After getting kicked out of one cult, and leaving voluntarily another, and having my belief system (reincarnation and pantheism) attacked over and over again, Xtianity was leaving a bad taste in my mouth, and I started to understand why my people (Jews) had never accepted Jesus as their messiah in the first place. I began believing that “accepting Jesus” had been a huge mistake. It was about this time that I read Did Jesus Exist? by George Albert Wells who speculated on the evidence of Jesus Christ. Wells argues there was no historical evidence of Jesus existing.

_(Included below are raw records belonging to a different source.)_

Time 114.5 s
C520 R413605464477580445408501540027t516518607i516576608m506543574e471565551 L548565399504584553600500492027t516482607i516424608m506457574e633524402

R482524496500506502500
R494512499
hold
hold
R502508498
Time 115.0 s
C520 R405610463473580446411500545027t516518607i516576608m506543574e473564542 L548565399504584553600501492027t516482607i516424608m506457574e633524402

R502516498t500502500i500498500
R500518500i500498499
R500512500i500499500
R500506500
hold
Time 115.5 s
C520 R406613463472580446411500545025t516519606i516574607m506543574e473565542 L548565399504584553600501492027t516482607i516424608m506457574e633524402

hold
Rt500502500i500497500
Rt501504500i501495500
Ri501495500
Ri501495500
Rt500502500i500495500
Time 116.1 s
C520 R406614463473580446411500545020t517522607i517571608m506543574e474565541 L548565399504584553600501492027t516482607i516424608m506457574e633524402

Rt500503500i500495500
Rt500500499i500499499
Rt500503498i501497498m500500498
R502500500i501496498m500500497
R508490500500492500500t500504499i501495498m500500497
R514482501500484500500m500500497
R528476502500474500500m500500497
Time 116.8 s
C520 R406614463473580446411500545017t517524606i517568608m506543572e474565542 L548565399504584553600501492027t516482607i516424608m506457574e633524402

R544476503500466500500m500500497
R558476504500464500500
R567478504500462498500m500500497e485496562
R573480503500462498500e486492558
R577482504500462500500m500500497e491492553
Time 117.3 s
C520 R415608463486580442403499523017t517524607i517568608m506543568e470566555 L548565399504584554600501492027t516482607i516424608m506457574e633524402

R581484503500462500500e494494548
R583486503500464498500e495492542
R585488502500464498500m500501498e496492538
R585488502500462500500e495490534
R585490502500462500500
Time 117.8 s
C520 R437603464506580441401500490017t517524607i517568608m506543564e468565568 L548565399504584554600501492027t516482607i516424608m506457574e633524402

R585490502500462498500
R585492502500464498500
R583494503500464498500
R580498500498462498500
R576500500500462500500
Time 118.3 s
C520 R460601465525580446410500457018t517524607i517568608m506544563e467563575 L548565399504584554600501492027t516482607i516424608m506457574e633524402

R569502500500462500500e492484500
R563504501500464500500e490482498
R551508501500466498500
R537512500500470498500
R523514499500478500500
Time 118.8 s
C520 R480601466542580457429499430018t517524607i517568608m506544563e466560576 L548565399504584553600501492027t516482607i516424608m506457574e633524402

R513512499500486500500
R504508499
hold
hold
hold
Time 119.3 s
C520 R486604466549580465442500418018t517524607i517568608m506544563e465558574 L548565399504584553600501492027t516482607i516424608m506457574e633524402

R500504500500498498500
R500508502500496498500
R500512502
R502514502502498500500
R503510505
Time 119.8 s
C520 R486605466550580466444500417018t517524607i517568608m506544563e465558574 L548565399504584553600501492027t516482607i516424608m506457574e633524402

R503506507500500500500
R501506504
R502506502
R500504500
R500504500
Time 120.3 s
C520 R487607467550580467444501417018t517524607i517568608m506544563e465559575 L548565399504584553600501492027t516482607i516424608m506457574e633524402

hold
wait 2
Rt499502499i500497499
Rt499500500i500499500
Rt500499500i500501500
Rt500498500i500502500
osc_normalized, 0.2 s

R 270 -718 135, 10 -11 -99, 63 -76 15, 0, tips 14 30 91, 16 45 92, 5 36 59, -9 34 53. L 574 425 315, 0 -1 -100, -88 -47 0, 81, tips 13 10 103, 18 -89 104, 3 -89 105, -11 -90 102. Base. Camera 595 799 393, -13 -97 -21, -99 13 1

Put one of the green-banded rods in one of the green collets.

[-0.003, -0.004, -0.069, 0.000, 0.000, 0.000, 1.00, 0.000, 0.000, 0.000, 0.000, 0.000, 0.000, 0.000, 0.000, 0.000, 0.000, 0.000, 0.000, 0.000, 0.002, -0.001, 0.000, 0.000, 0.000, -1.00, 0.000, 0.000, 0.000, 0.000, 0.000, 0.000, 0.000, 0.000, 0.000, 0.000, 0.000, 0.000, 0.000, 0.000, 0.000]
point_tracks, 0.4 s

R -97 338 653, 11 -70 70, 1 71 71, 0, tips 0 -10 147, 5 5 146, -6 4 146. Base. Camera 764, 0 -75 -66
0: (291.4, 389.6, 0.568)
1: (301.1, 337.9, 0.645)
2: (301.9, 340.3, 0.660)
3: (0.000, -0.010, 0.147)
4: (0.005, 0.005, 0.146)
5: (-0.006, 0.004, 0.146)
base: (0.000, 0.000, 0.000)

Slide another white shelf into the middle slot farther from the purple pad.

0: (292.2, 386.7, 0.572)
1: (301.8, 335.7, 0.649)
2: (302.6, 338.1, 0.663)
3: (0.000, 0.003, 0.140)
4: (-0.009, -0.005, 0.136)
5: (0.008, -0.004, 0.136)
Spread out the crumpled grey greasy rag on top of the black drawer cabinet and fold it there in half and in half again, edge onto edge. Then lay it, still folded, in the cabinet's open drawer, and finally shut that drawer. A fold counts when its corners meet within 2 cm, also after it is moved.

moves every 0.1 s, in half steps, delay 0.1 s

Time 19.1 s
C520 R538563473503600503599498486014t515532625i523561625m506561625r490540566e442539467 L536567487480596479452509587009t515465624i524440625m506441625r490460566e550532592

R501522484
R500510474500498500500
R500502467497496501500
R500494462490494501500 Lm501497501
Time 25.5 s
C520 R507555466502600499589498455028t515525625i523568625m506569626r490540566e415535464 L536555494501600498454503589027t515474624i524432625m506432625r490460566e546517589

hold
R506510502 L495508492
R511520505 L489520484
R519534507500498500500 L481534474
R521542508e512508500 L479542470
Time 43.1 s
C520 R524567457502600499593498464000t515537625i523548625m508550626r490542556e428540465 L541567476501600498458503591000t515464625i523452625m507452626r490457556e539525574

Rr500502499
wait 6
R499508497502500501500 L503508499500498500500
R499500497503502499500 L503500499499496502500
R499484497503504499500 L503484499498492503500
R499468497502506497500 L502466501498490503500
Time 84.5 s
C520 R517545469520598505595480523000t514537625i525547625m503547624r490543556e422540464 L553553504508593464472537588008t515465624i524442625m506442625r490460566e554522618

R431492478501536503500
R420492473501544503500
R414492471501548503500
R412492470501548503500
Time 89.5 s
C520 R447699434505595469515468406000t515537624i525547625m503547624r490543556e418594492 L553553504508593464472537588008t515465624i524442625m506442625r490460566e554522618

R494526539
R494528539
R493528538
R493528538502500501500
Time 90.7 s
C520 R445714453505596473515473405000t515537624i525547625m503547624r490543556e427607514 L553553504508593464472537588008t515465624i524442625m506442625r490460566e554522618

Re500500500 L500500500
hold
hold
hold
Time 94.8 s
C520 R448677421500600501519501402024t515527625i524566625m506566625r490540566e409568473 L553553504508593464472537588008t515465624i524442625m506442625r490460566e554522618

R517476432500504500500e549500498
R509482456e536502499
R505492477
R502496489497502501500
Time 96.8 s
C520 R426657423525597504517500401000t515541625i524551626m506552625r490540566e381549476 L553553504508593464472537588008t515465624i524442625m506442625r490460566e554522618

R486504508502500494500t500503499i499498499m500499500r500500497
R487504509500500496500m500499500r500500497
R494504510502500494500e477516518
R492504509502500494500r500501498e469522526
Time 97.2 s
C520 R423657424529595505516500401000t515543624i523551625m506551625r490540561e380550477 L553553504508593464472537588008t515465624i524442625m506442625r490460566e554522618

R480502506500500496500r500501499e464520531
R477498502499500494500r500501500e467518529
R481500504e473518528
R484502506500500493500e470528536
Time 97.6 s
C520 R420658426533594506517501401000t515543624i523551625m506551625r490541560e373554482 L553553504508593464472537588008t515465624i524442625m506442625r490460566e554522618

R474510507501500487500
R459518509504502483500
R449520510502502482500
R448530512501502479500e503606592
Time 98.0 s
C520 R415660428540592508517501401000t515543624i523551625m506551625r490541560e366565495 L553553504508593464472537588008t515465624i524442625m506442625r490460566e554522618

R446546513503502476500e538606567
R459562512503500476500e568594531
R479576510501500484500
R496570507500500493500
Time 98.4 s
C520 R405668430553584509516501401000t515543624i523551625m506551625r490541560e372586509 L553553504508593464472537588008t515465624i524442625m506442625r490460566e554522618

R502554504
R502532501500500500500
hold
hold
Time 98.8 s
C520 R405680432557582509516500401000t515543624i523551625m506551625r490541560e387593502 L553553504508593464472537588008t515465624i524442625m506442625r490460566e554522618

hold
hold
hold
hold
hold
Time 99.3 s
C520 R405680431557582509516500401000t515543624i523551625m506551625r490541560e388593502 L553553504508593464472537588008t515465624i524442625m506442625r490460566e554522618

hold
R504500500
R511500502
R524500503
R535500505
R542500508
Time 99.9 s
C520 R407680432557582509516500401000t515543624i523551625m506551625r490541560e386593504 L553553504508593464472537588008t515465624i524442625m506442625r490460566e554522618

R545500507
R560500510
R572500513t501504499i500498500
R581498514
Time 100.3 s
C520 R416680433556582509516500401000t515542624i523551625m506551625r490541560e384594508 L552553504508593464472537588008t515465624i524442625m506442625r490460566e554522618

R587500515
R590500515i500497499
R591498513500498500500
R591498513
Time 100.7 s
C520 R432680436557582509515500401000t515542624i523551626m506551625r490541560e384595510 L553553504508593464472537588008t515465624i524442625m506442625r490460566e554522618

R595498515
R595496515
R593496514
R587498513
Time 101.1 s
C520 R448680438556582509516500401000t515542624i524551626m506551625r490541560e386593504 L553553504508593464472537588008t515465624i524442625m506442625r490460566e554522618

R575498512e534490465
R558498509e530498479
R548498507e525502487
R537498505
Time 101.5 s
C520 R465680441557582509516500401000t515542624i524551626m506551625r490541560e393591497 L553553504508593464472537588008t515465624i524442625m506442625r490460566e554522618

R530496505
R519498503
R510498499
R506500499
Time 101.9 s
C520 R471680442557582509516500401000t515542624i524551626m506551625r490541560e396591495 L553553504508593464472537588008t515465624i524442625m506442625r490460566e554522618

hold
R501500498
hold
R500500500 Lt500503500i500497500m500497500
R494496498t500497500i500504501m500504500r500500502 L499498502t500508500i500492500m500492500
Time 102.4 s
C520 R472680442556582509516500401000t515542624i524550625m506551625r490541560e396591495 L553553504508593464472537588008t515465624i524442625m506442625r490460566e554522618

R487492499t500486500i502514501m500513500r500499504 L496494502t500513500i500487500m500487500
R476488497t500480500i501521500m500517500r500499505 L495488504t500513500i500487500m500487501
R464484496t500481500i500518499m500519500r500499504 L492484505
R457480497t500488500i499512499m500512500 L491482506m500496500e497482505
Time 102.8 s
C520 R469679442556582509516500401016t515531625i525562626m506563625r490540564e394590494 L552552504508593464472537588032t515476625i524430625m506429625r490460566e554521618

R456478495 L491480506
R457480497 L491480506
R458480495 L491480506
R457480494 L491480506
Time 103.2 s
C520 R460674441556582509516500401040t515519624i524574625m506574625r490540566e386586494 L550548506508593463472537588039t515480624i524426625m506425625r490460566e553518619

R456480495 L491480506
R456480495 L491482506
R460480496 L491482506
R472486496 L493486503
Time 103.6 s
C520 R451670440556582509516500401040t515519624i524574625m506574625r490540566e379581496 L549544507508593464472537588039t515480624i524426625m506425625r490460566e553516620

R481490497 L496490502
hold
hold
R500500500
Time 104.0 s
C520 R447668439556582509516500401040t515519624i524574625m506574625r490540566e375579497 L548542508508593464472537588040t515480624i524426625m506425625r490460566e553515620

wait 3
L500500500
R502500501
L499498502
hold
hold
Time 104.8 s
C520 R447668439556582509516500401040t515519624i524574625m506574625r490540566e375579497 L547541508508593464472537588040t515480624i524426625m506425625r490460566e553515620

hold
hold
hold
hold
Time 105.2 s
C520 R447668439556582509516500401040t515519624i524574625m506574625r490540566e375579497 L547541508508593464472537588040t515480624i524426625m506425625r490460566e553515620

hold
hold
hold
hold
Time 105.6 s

That was it for me (1990). After that, I read many more books concerning the existence and historicity  of Jesus which further convinced me that Jesus was a total myth. Most recently (2005) I read a book by Joseph Atwill, Caesar’s Messiah which states that Jesus was made up by Imperial Roman Flavius family (of whom Flavius Josephus was a prominent member) in order to subjugate the Jews, a campaign which began with the renaming of Judea (from which the word Jew comes from) to Syria Palestina. If true, and I think it just might be, this campaign has been highly successful since persecution of Jews by Christians has been a mainstay in history since 70 CE.

All told. my total career as a messy Jew lasted maybe 15 years, and it basically ruined my life.